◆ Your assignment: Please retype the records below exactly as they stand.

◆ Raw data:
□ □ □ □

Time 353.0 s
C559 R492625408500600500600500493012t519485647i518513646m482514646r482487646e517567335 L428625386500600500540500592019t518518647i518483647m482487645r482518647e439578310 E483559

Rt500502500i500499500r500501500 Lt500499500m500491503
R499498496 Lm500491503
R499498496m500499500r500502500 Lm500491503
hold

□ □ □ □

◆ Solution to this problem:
Time 353.0 s
C559 R492625408500600500600500493012t519485647i518513646m482514646r482487646e517567335 L428625386500600500540500592019t518518647i518483647m482487645r482518647e439578310 E483559

Rt500502500i500499500r500501500 Lt500499500m500491503
R499498496 Lm500491503
R499498496m500499500r500502500 Lm500491503
hold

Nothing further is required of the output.